Kératite à mycobactéries après LASIK (Ophthalmology 2001 ; 108(12) : 2201-8, A Solomon et al)
L'infection à mycobactéries de l'interface cornéenne après chirurgie réfractive par LASIK est possible. D'après 5 cas répertoriés à travers le monde, les auteurs en décrivent le tableau clinique le plus typique. Complication retardée, survenue en moyenne 3 semaines après l'intervention, elle semble se caractériser par un retard diagnostique (en moyenne un mois après l'apparition des signes), une évolution prolongée (même sous traitement) et peut engager le pronostic visuel. Chez ces patients, la guérison a été obtenue après en moyenne 2 mois de traitement par collyres fortifiés de clarithromycine et amikacine et a parfois nécessité l'ablation du volet cornéen. La corticothérapie locale n'est pas conseillée car elle paraît retarder la guérison. En plus de ces traitements, le pronostic de cette affection peut être amélioré en demandant précocement une recherche spécifique de mycobactéries.

Rétinoschisis dégénératif, décollement de rétine et déhiscences (Retina 2001 ; 21(6) : 602-12, H Hoerauf et al)
Il n'existe pas de consensus quant à la prise en charge des décollements de rétine survenant sur rétinoschisis dégénératif et dus à la présence de déhiscences du feuillet externe. Les auteurs ont donc comparé rétrospectivement 3 approches différentes, sur une série de 18 yeux, dont 1/3 avaient la macula soulevée. Le 1er groupe (4 yeux) a été traité par photocoagulation et/ou cryopexie, le 2ème (5 yeux) par indentation étendue et le 3ème (9 yeux) par vitrectomie et injection de gaz. Le suivi moyen post-opératoire était de 13 mois. Les taux de succès anatomiques, les résultats fonctionnels et les complications ont été analysés dans chaque groupe. S'il est apparu que le laser seul peut être réservé à certains cas sélectionnés, il semble que la vitrectomie soit aujourd'hui l'option la plus logique. La résection associée du feuillet interne du schisis paraît favoriser l'apparition secondaire de membranes épi-rétiniennes.

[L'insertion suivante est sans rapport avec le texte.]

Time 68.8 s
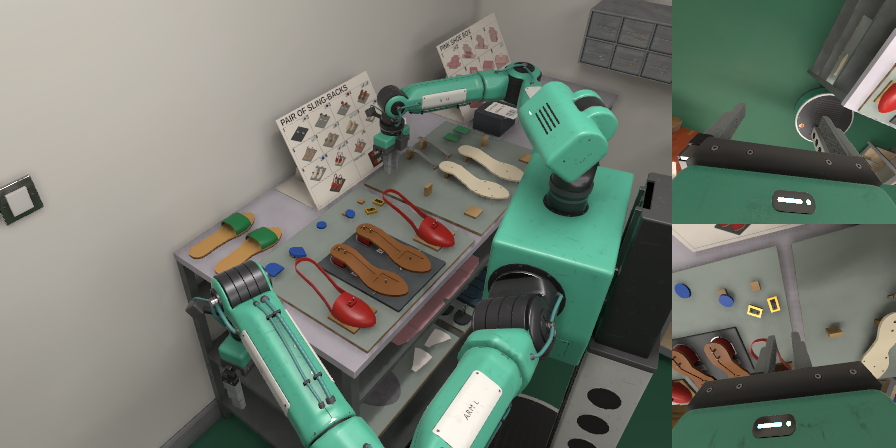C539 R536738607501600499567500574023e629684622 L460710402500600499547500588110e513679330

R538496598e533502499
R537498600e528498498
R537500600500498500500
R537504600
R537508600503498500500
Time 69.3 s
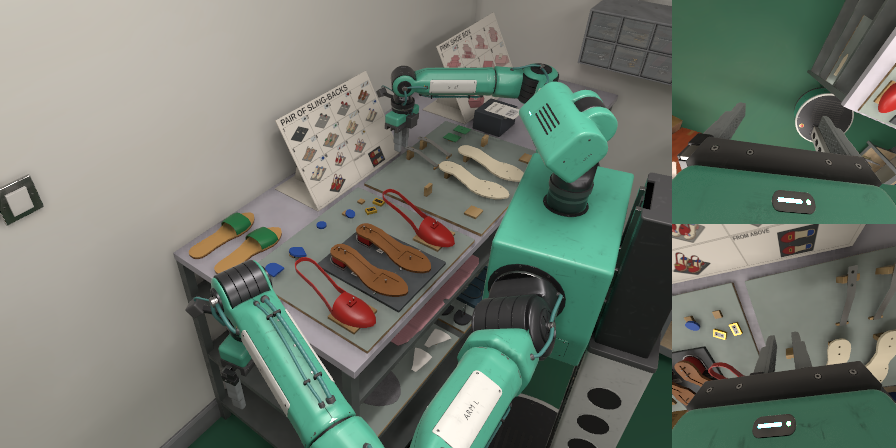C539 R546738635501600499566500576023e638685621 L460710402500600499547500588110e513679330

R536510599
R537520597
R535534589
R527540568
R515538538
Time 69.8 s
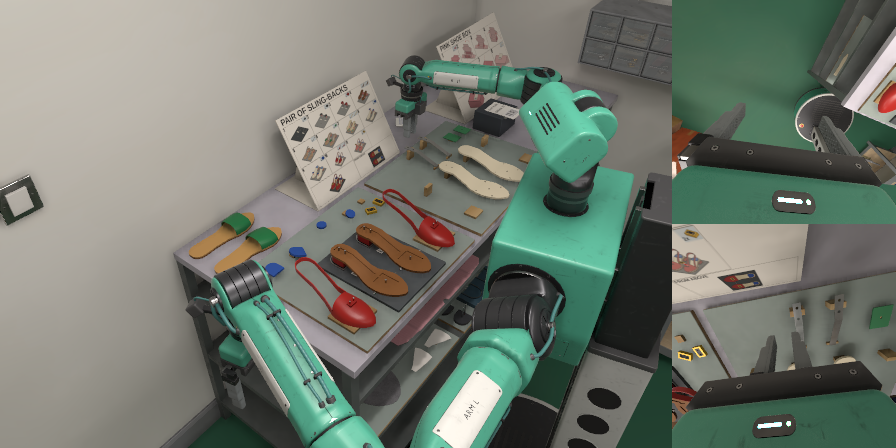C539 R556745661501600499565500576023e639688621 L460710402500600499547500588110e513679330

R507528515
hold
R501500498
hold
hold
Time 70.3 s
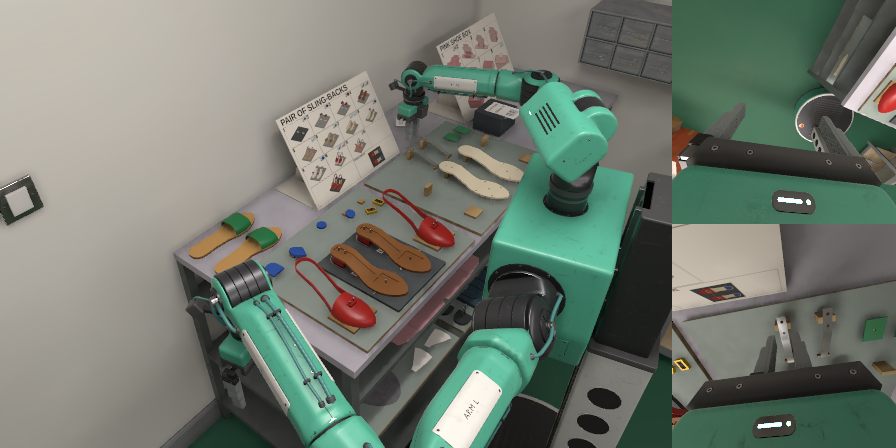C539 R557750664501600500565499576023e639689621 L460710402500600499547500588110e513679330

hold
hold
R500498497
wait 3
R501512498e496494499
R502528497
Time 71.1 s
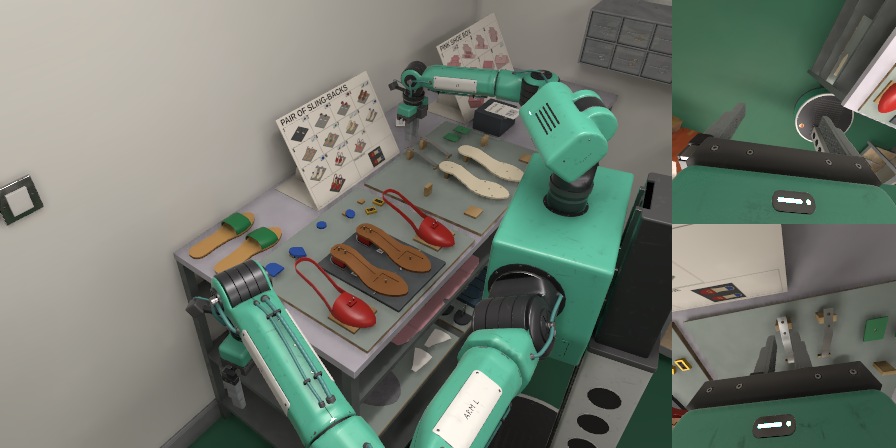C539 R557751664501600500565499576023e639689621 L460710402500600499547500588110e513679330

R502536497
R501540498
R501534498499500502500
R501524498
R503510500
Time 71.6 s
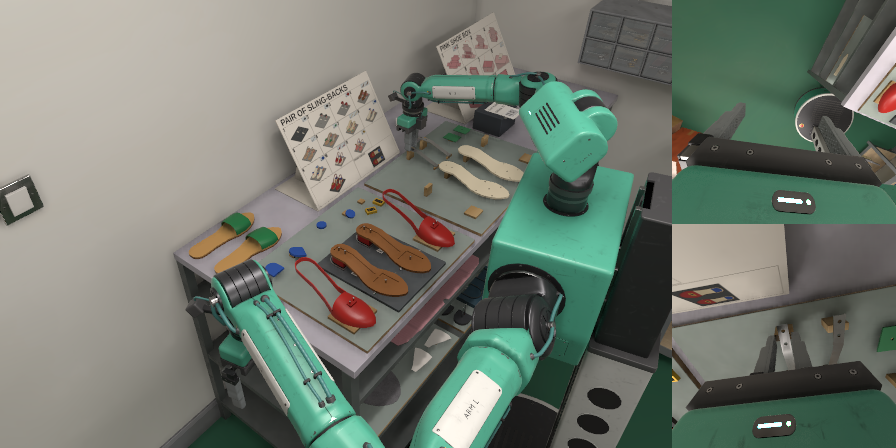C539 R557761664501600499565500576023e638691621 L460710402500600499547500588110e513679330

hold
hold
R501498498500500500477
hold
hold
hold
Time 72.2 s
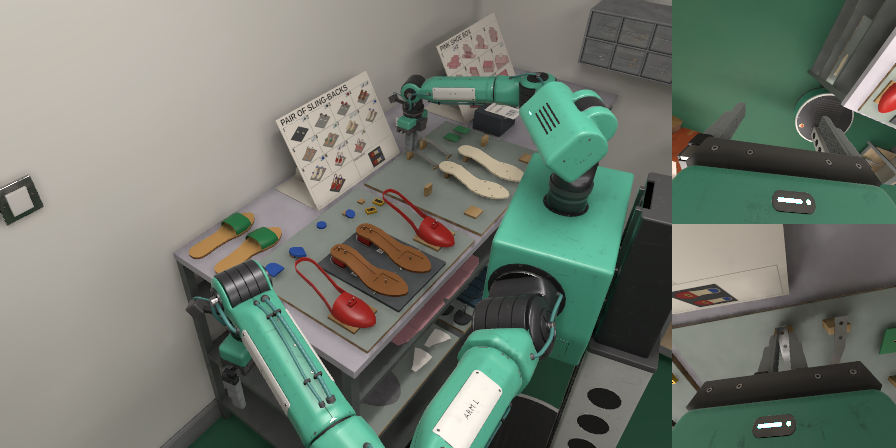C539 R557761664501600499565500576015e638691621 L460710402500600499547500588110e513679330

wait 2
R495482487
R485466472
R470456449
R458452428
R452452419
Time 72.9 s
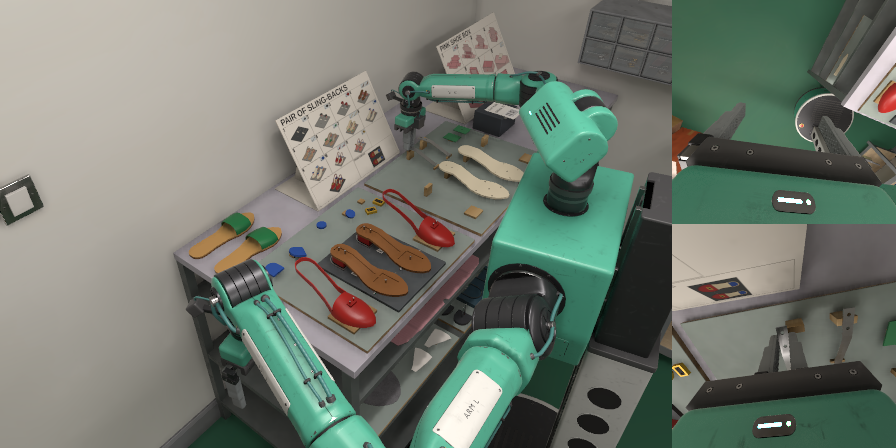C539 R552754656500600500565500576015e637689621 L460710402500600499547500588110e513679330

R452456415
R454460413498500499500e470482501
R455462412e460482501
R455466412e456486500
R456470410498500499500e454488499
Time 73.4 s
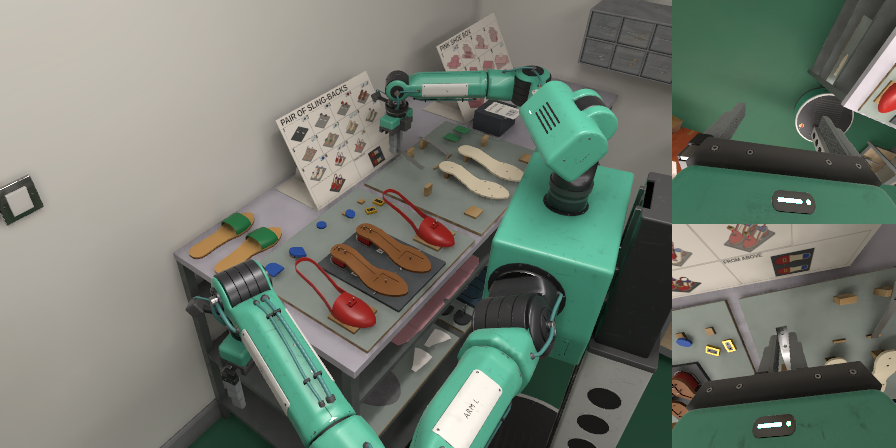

Transplantation de cornées traitées par LASIK : à propos de deux cas (Cornea 2002 ; 21(1) : 111-3, A Michaeli-Cohen et al) {drcohen58@hotmail.com}
Les observations inhabituelles de 2 patients sont rapportées. Opérés de kératoplastie transfixiante, ils ont reçu des greffons dont le donneur avait été traité par LASIK de son vivant. Il est précisé que les chirurgiens n'avaient pas connaissance de ces antécédents. La transplantation s'est déroulée dans des conditions techniques satisfaisantes, bien que le volet cornéen du greffon se soit détaché en per-opératoire dans un cas. Plus de 5 mois après l'intervention, les greffés vont bien. Pourtant la surveillance des 2 opérés est indispensable pour dépister d'éventuelles complications à long terme, attribuables au LASIK. Les auteurs invitent la banque des yeux à accroître sa vigilance lors de la sélection des donneurs de cornées pour éviter ce type d'événements indésirables. Ceci se justifie d'autant plus que le nombre de personnes ayant recours à la chirurgie réfractive est en augmentation constante.

Mesure de la longueur axiale en présence de silicone dans le segment postérieur : intérêt du scanner (Br J Ophthalmol 2002 ; 86(1) : 47-50, K Takei et al)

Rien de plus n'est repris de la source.